The New Shape of Software Engineering
Over the past few decades, we've seen tooling evolve rather than disappear. But AI represents a fundamental shift. Unlike previous technologies that improved specific workflows, AI has the potential to eliminate entire categories of tools by absorbing their core functions. Why maintain separate systems for project management, documentation, and communication when AI agents can coordinate work directly, retain institutional knowledge, and facilitate collaboration through natural language?

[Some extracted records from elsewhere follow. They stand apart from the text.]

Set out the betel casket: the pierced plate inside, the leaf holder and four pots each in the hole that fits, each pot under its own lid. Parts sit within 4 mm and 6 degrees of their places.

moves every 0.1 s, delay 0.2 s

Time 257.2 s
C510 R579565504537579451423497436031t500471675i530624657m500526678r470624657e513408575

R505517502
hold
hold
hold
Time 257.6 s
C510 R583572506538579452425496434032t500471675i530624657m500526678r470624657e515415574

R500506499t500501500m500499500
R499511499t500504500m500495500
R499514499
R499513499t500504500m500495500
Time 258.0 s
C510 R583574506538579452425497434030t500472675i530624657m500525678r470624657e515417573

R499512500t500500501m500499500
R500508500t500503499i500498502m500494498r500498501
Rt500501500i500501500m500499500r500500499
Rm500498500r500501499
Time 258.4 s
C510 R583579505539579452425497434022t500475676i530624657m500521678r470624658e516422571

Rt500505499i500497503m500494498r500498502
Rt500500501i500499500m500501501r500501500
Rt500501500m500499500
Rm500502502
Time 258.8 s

Traditional tools like Jira and Confluence exist because humans need structured interfaces to manage complexity - but AI agents don't. They can track dependencies, maintain context across conversations, and orchestrate workflows without requiring the rigid frameworks that constrain human users. For the first time, we're not just seeing tools evolve - we're witnessing the possibility of tools becoming obsolete entirely.
AI Augments Infrastructure Management
Engineers now review and refine AI output instead of laboring over every line. The next phase will see model-driven automation where architecture diagrams spawn requirements, trigger AI agents that scaffold code, and enforce rules from clean architecture principles and well-architected frameworks.
Rethinking Teams
As AI handles repetitive tasks, roles will polarize:
- Generalists orchestrate AI tools, maintain architecture, and align cross-team workflows
- Specialists exist in SRE, multi-cloud resilience, disaster recovery, ML systems, or distributed diagnostics
- Custodian platform teams maintain the ecosystem—tools, modules, and policy-as-code—that everyone builds upon
Final Thoughts
Platform engineering evolved from DevOps, but it may be solving the wrong problem. While we've been building better platforms for developers to use, AI is poised to eliminate the need for platforms altogether.
The real question isn't how to make platform engineering indispensable—it's whether platform engineering should exist at all. Why create specialized teams to build internal platforms when AI can empower developers to handle infrastructure directly? The future points toward AI-native tooling that makes infrastructure as intuitive as writing application code.
Enabling reliable deployments, secure environments, and coherent architecture is vital work. But instead of centralizing this through platform teams, we're moving toward AI-augmented developers who can generate infrastructure-as-code, configure CI/CD pipelines, and manage operational concerns through intelligent automation.
The writing is on the wall: every layer of abstraction AI eliminates makes Platform Engineering less necessary. Organizations are already questioning the ROI of large platform teams when AI tools can provide similar outcomes at a fraction of the cost and complexity.
The future isn't about improving Platform Engineering tooling and processes—it's about making it obsolete through AI-powered developer self-service. In my opinion, the question isn't whether this will happen, but how quickly we'll get there.